I was on the Framingham Finance Committee from 2014-2016. During our discussion of the budget in the spring of 2015 I became aware of a line item listed in the budget for "tax reserve" in the amount of $700,000. I was told this would be used as a buffer to reduce the tax levy to stabilize the commercial/residential tax split when they were set in the fall of 2015.
When the budget presentation was made to Town Meeting in May of 2015, this line was briefly mentioned, but never voted on. We were told it did not have to be since it was not be "raised".
When the tax rate discussion came up in the fall of 2015, I asked more questions about this item on behalf of the Finance Committee at the public hearing. We were told the money was not needed this year to "stabilize" the tax rate due to the new valuations. Great, that means it will be reduced from the levy, so all our tax bills will go down another $700,000 I thought. Not quite I was told. It would be carried over for possible use the following year!

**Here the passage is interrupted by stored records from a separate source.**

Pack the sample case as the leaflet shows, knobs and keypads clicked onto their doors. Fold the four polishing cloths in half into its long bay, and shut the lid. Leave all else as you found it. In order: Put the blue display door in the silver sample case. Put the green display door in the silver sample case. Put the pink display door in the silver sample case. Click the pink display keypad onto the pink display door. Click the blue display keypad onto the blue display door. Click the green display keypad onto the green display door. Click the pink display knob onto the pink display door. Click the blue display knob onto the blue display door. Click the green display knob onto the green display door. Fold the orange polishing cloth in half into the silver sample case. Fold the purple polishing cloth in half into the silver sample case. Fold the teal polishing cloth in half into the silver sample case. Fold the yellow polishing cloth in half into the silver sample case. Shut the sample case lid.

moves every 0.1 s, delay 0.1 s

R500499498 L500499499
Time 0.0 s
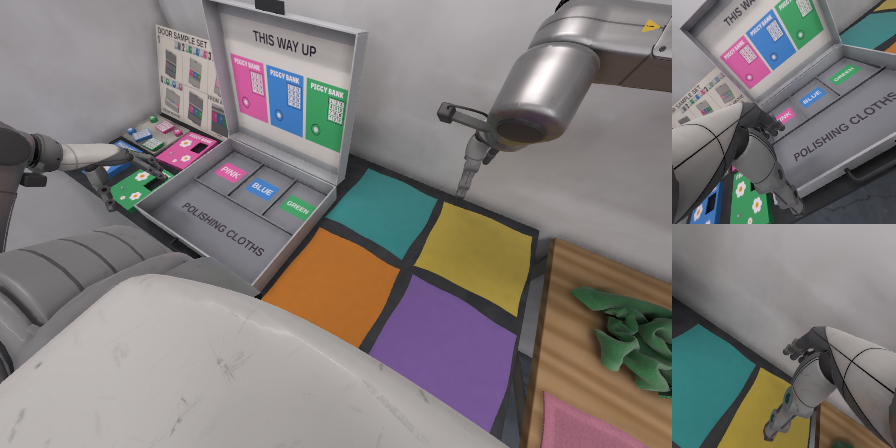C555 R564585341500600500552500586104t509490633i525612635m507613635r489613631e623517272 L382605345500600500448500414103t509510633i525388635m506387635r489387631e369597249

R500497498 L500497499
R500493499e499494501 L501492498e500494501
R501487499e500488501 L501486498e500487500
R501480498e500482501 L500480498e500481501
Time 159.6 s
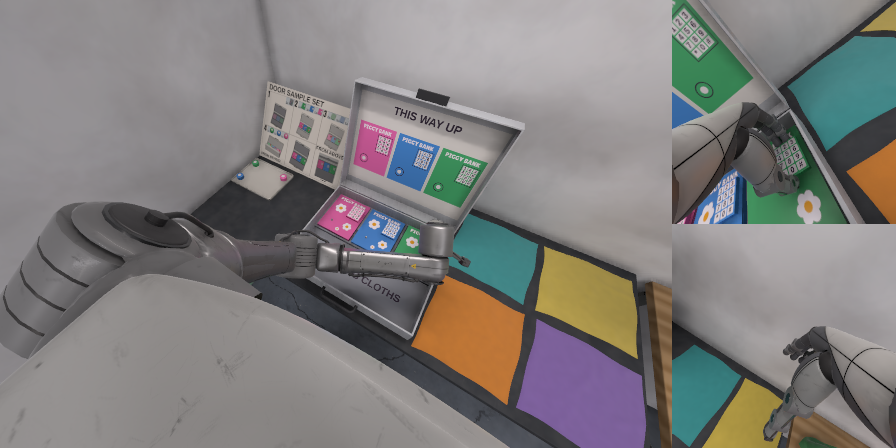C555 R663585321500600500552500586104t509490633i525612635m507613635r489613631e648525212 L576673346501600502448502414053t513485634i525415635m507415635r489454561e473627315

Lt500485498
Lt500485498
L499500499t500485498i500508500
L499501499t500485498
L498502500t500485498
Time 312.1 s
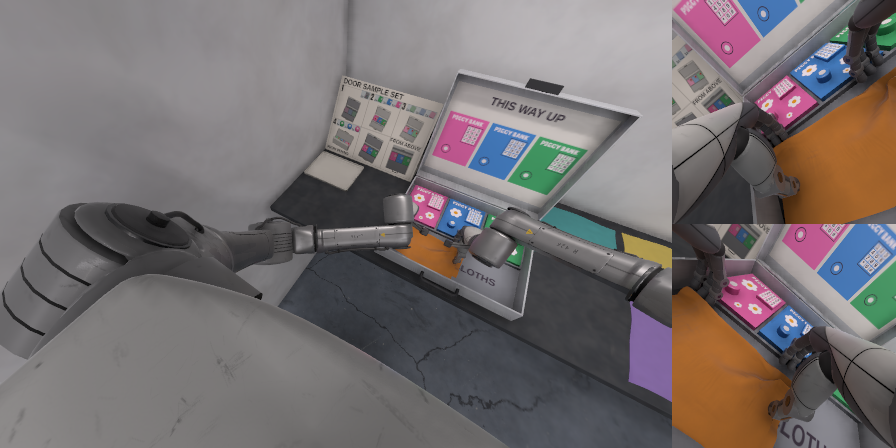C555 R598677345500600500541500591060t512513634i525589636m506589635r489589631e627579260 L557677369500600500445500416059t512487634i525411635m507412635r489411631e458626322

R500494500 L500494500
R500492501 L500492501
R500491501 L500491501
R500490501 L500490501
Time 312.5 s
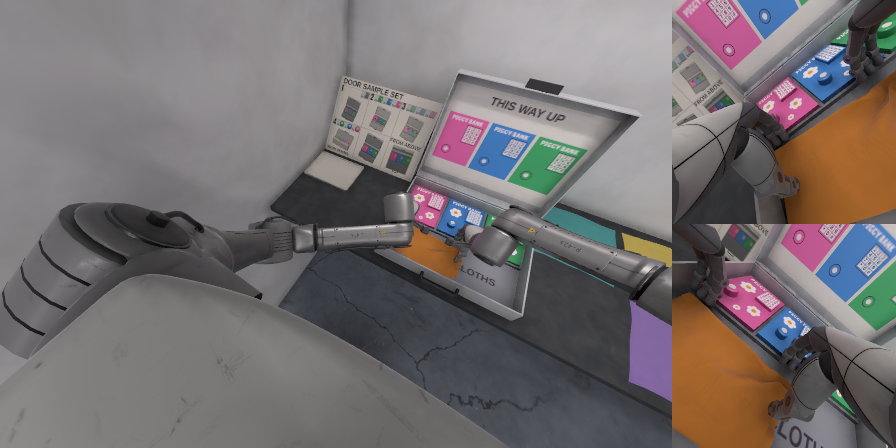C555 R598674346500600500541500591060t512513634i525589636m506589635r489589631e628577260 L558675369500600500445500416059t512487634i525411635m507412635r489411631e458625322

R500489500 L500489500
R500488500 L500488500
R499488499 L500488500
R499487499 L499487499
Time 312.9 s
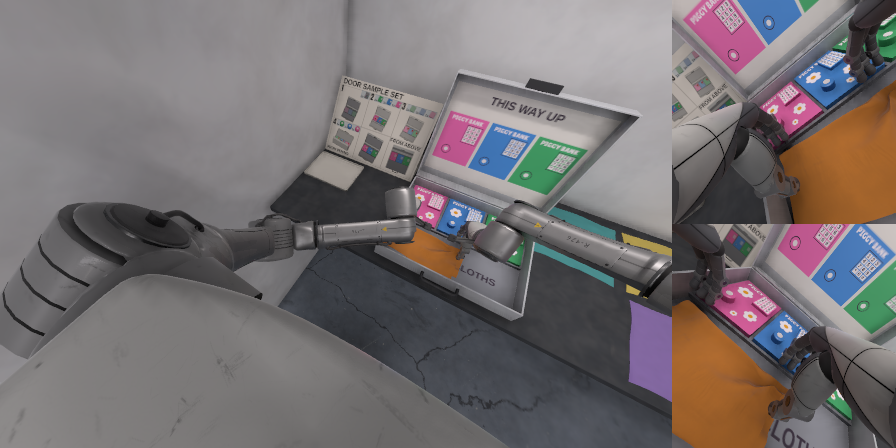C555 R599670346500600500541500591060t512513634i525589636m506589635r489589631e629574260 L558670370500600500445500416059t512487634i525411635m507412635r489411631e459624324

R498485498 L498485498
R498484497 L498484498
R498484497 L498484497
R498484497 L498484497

How could this happen I asked, the money was never discussed with or appropriated by Town Meeting? How could it go on the tax bill when it was intended to reduce the levy and stabilize the tax split? Now it is not needed but is GOING ON the tax bill??? I was told in was to be included in a special line item when reported to the state. The town was sending a letter explaining what we are doing. I figured the state would likely not allow it so we would get the money back as planned. We didn't.
Since I was surprised the state certified the tax rate with $700,000 that was never appropriated I asked at a Finance Committee meeting to see the letter explaining to the State the the inclusion of this amount on the tax rate. I was told it was decided not to send a letter but instead it was included in the overlay account.
The overlay account is in fact money that is raised without town meeting appropriation. By law it is set at the outset of the budget process by the Board of Assessors and it is used to pay for tax abatements. However town meeting was told during the May 2015 budget presentation that the overlay assessment was $2,200,000. The amount reported to the state and taxed to us was now $2,861,821. More concerning was the additional amount was not voted to the overlay by the assessors as required by law. This is likely because it was not needed for the statutory purpose of the account.
This is the Readers Digest version of a very complex matter, namely how $700,000 got added to our tax bills with no one's vote. I raise it now not to blame individuals, but to point out what I think a key difference would be between town meeting oversight and a council oversight. I raise it to show why I think we need a change in government and why the change may actually save us money.
In this case no one on Town Meeting asked about this money. No one in Town Meeting voted to appropriate this money. Yet this $700,000 was added to all our tax bills in FY 2016 and thereafter. When we complete the current tax year, the total cost to you is $1,400,000. If this is the tax policy we want to follow as a town, then I can accept that. But my acceptance comes only after it has been discussed, debated and voted upon in a public forum. In this instance it was truly taxation without representation.
The Charter Commission has been told by town meeting supporters that town meeting makes government transparent due to abundant participation. Yet, no one asked questions about this large sum of money. It was ultimately tucked away in the overlay account with no oversight. This is not close to what I think of as transparency. I believe a council form of government will allow complex issues to be discussed more expediently and in depth. Maybe the outcome would have been the same, but it would have been after a discussion that was transparent and obvious to all.
As of now it is jus a bill of $1,400,000 with no vote or discussion.